The recurring issue presented to this Court in previous requests for writs is whether an order of dismissal without prejudice is a final order when it contains a condition such as the statement that the cause of action is dismissed without prejudice subject to reinstatement upon request to the court.

We hold that, under the above-stated facts, the order of dismissal could become a final order only if the condition were not satisfied. When the condition is not limited in time, then a reasonable time may be inferred. We believe a period not to exceed 90 days is reasonable. Here, within five days, clearly a reasonable period of time, the condition was satisfied by the filing of the "request to the court."

Arguing that the dismissal was a final order, Gonzales relies on Bralley v. City of Albuquerque, 102 N.M. 715, 699 P.2d 646 (Ct.App. 1985), and Watkins v. Local School Bd. of Los Alamos Schools, 88 N.M. 276, 540 P.2d 206 (1975).

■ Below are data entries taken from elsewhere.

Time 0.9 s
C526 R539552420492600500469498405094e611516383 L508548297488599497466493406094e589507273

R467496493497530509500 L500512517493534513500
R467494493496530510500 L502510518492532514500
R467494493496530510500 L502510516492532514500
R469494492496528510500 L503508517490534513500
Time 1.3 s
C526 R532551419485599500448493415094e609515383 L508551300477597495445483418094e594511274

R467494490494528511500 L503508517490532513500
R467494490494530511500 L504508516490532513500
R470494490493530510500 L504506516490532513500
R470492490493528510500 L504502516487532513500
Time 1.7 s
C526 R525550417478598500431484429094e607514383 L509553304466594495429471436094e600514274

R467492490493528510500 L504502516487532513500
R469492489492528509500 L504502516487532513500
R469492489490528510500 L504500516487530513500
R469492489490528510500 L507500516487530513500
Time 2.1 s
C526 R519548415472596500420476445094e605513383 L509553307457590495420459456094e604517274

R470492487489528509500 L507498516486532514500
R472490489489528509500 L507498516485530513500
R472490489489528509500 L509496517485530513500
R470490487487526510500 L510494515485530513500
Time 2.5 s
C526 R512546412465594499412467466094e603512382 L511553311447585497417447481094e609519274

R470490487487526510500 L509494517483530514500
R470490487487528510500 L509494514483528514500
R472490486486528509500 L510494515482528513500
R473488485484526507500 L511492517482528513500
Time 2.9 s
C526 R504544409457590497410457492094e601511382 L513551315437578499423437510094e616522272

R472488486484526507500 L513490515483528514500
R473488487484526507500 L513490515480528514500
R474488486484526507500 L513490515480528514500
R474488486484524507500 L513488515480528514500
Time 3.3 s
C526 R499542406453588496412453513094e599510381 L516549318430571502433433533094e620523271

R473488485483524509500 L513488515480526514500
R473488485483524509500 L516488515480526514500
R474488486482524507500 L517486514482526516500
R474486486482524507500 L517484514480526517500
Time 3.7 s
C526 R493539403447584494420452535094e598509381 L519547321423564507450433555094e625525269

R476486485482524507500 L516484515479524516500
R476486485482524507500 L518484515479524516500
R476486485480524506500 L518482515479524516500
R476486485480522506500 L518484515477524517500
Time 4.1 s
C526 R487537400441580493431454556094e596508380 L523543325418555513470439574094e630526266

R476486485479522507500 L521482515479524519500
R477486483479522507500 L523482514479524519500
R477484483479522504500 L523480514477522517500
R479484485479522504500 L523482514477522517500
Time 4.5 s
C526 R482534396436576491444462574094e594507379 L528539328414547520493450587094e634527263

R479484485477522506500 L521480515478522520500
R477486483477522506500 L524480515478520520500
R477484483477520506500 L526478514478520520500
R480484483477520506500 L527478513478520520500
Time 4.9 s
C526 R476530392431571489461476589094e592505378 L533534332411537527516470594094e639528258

In Bralley, the district court entered its order dismissing plaintiff's action without prejudice on November 22, 1983, on grounds that plaintiff had failed to exhaust his administrative remedies. "An order dismissing a party's entire complaint without authorizing or specifying a definite time for leave to file an amended complaint is a final order for purposes of appeal." 102 N.M. at 718, 699 P.2d at 648. Petitioner in the instant case relies upon the following rationale:

On December 14, 1983, plaintiff filed a motion to set aside or reconsider the order of dismissal dated November 22, 1983. A motion to set aside or to amend a judgment, if timely filed, will extend the time within which to appeal. Civ. App.R. 3(d). (Citation omitted.) This rule, however, does not provide solace to plaintiff under the facts in the present case. The failure of the trial court to rule within thirty days of the filing of plaintiff's first motion to set aside or reconsider the order of dismissal, amounted to a denial of the motion by operation of law. Civ.App.R. 3(d). Thus, the thirty-day period for the filing of plaintiff's appeal began running thirty days after the filing of the motion and expired January 12, 1984.

Id. at 719, 699 P.2d at 649. (The appellate rules effective January 1, 1987, provide that the notice of appeal is to be filed within thirty days after the filing of the order appealed from regardless of any motion attacking the order, unless, upon a showing of good cause, the court extends the time not to exceed an additional thirty days. SCRA 1986, 12-201.)

The dismissal order in Watkins was a dismissal without prejudice and stated, "[a]t the election of the Plaintiff, she shall have 20 days from the date of this order to file an Amended Complaint in this cause." 88 N.M. at 278, 540 P.2d at 208. It was held by this Court that the dismissal without prejudice became final and appealable only when no amended pleadings were filed within the 20 days specified.

The dismissal orders in Bralley and Watkins are distinguishable from the dismissal *1049 order in the instant case. In Bralley the order stated no condition. In Watkins, the dismissal order set a condition, a definite time within which the plaintiff failed to act to amend his complaint.

Because, in the instant case, plaintiff satisfied the condition by requesting reinstatement, the dismissal never became a final order.

SOSA, Senior Justice, and STOWERS and WALTERS, JJ., concur.

SCARBOROUGH, C.J. not participating.